Las labores de búsqueda continúan en la planta JFE Steel East Japan Works, en la ciudad de Kawasaki, después del accidente registrado el pasado día 7 durante el desmontaje de una gran grúa. El siniestro dejó tres trabajadores muertos y al menos una persona desaparecida, mientras la policía sigue investigando las circunstancias exactas de lo ocurrido.
Según la información difundida por medios japoneses, el accidente se produjo cuando un gran contrapeso cayó durante los trabajos de desmantelamiento de la grúa, provocando que cinco trabajadores se vieran arrastrados o precipitados. Tres de ellos fallecieron.
La búsqueda del trabajador que sigue desaparecido no está resultando sencilla. La policía cree que pudo haber caído al mar, pero las operaciones se están viendo obstaculizadas por la presencia de numerosos restos estructurales y escombros esparcidos en el área del accidente.
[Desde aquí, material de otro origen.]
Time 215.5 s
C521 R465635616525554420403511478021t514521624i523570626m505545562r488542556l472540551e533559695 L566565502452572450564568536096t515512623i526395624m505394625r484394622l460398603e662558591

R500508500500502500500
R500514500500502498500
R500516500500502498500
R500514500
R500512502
La investigación también está poniendo el foco en las condiciones de la obra. Según entrevistas con responsables de la construcción citadas por la prensa japonesa, otras dos grandes grúas ya habían sido desmontadas anteriormente en el mismo lugar sin incidentes.
Además, el recinto disponía de un sistema de alarma que se activa cuando la velocidad del viento supera los 10 metros por segundo, aunque en el momento del accidente el viento se encontraba por debajo de ese umbral, por lo que esa alerta no se habría disparado.
La policía está recabando testimonios de las personas implicadas en la obra y analiza el caso bajo la sospecha de homicidio o lesiones por negligencia profesional, una línea habitual en Japón cuando se investiga un accidente laboral grave con posibles fallos de seguridad.
El caso ha generado una fuerte conmoción por la magnitud del accidente y por las dudas que siguen abiertas sobre cómo pudo producirse un fallo de estas dimensiones en una operación de desmantelamiento de gran escala.